Experiments and Results

The authors evaluated GHOST on two mobile GUI benchmarks, RICO and AITW, using three types of visual triggers: static patches (Hurdle), dynamic motion patterns (Hoverball), and low-opacity blended content. Experiments were conducted on six real-world Android apps and three VLM architectures adapted for mobile use. The attack achieved high action success rates (up to 94.67\%) while maintaining high clean-task performance (FSR up to 95.85\%). Ablation studies highlighted the impact of design choices on the attack's efficacy and concealment. The results demonstrate the vulnerability of mobile agents to backdoor injection and the need for defense mechanisms.

Figure 2 visualizes Attack Success Rate (ASR) and Follow Step Ratio (FSR) across different trigger types, application domains, and VLM backbones, illustrating the effectiveness and generalizability of the GHOST attack.

Figure 2: ASR and FSR performance across various trigger types, application domains, and VLM backbones, demonstrating the broad applicability of the attack.

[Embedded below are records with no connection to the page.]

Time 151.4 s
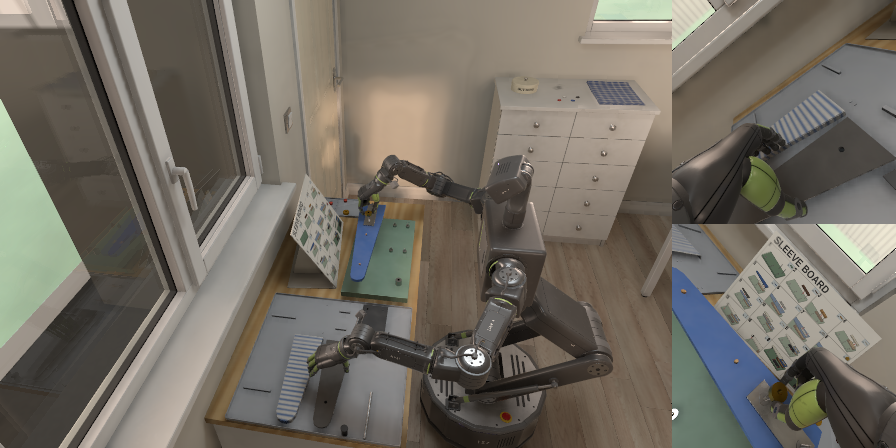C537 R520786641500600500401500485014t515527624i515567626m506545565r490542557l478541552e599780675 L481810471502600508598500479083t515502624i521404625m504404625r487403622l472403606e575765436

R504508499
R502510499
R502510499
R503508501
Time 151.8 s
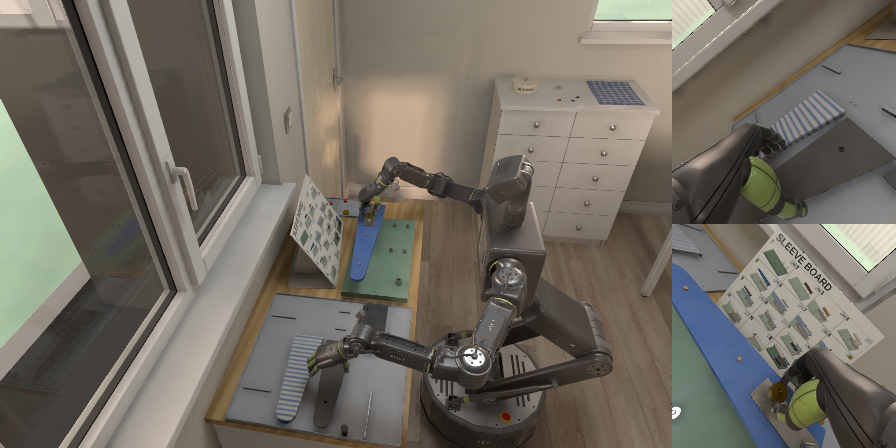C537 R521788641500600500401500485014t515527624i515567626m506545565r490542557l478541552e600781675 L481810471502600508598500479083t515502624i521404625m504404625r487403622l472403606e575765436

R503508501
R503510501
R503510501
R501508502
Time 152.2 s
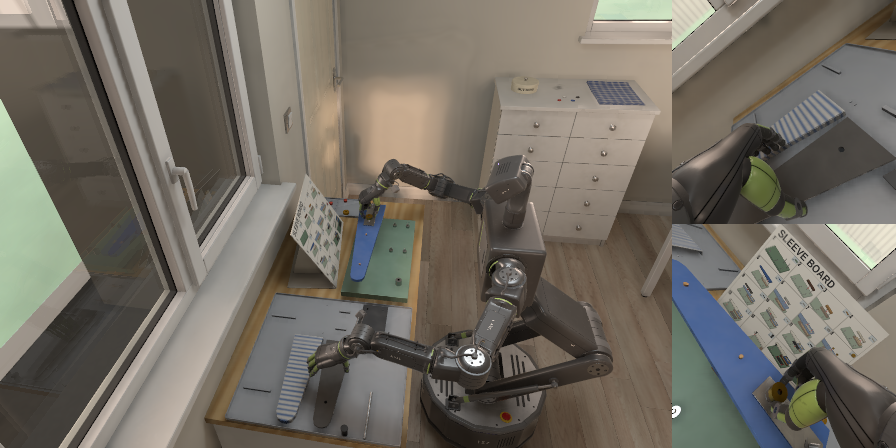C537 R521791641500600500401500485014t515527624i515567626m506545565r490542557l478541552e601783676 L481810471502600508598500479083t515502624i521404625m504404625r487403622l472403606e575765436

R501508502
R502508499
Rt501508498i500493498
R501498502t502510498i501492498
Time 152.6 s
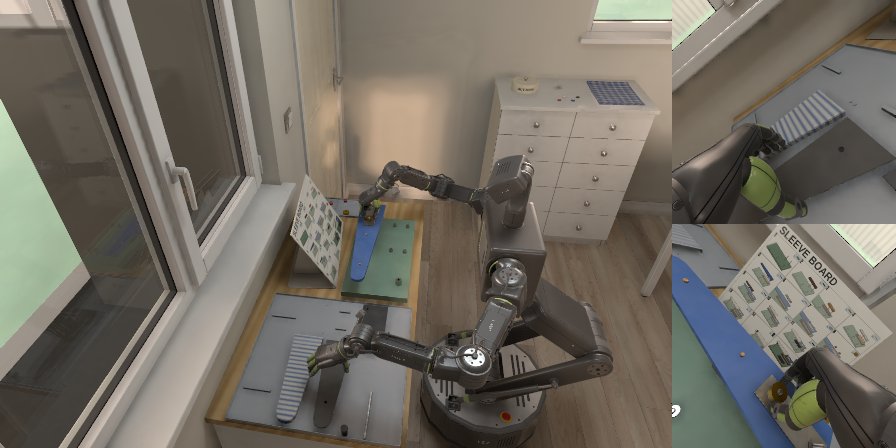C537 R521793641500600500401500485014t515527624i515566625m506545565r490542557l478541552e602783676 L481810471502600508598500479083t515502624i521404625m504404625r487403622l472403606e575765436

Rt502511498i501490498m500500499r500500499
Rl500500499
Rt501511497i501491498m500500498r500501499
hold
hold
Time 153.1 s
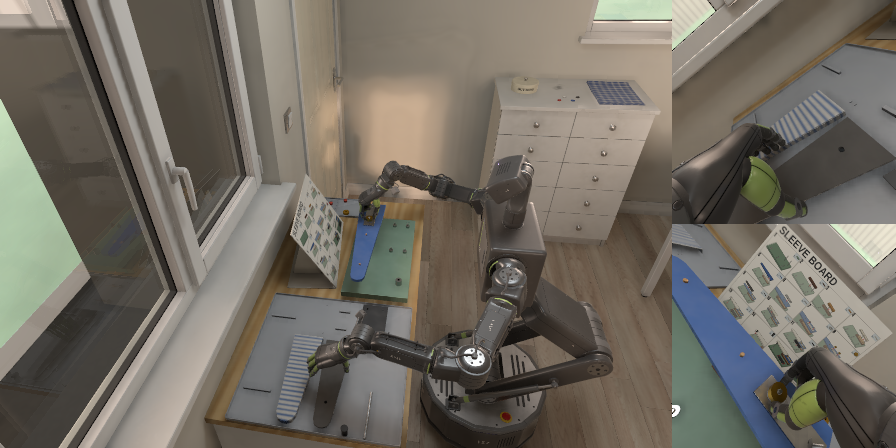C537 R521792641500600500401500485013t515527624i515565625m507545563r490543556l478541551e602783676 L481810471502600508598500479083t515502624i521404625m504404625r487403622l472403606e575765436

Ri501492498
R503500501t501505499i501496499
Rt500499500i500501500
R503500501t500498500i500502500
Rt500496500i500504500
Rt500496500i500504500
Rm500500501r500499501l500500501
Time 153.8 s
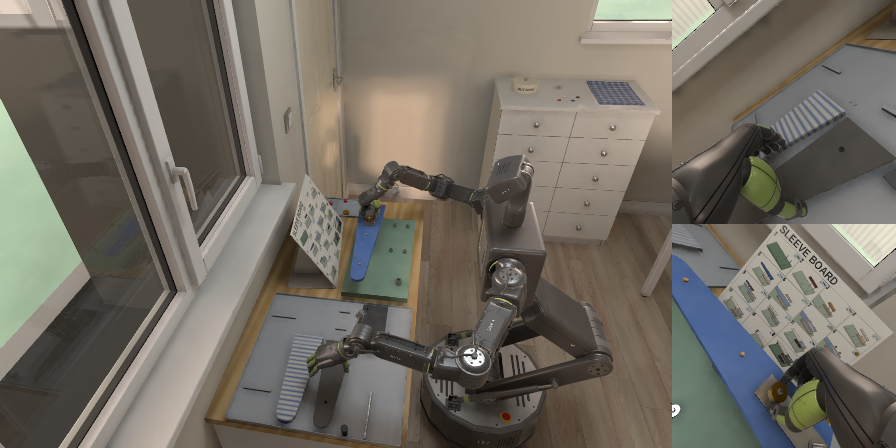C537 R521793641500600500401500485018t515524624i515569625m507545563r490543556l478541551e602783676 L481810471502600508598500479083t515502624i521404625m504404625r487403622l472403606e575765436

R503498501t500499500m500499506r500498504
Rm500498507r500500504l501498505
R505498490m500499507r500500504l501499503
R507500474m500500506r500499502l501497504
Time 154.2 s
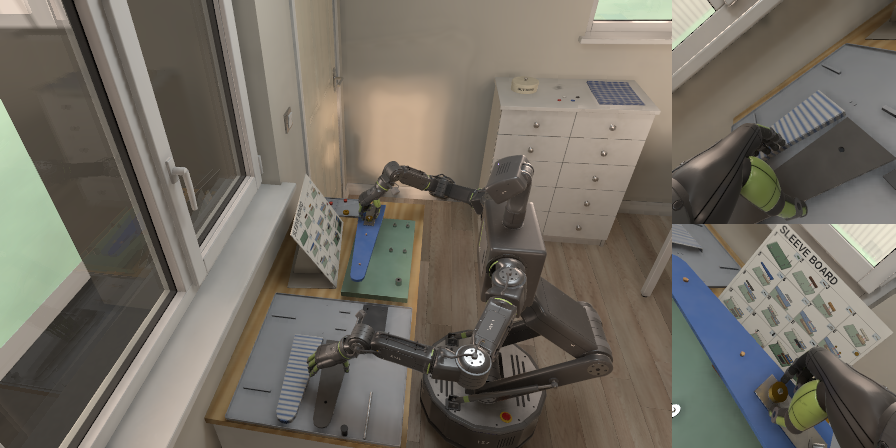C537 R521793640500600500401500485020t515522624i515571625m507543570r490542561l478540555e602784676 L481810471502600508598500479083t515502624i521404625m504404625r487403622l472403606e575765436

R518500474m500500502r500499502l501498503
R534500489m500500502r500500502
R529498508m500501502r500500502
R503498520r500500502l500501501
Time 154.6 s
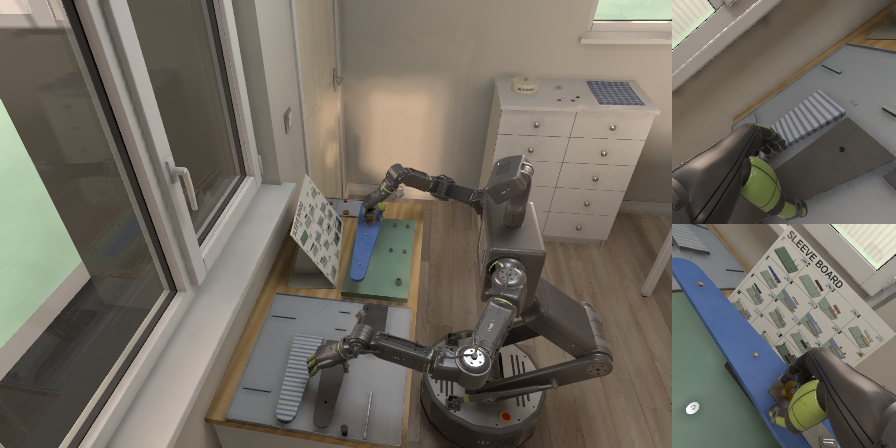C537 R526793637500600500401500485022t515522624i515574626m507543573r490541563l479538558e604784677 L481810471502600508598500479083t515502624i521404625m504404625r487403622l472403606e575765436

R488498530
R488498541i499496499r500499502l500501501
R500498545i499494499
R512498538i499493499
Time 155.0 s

The paper found that Hurdle triggers generally performed the best, followed by Blended and Hoverball triggers. The type of trigger impacted ASR and FSR with Hurdle triggers resulting in the highest ASR and FSR, while Blended triggers resulted in the lowest FSR.

Qualitative examples of triggered screenshots are shown in Figure 3, demonstrating the subtle nature of the visual triggers used in the attack. PSNR and SSIM scores indicate high visual similarity between clean and triggered images, confirming the stealthiness of the perturbations.

Figure 3: Examples of triggered screenshots showing imperceptible visual changes, with PSNR and SSIM scores indicating high visual similarity to clean images.

Discussion and Implications

The paper highlights the practical implications of clean-label backdoor attacks on mobile agents, emphasizing the need for robust defense mechanisms during the adaptation of VLM-based agents. GHOST can generalize gradient alignment techniques to mobile agent settings, enabling coordinated control over both symbolic actions and language contexts conditioned on real-world GUI states. The work exposes the unique vulnerabilities of VLM-based mobile agents due to their reliance on screenshots, weak supervision, and on-device adaptation.

Conclusion

The authors conclude by highlighting a novel threat: clean-label visual backdoors in VLM-based mobile agents. They demonstrate that imperceptible perturbations in the image modality can implant persistent malicious behaviors, affecting both symbolic actions and textual rationales. Future work will focus on defenses under limited auditability and extending the attack framework to other multimodal agent scenarios.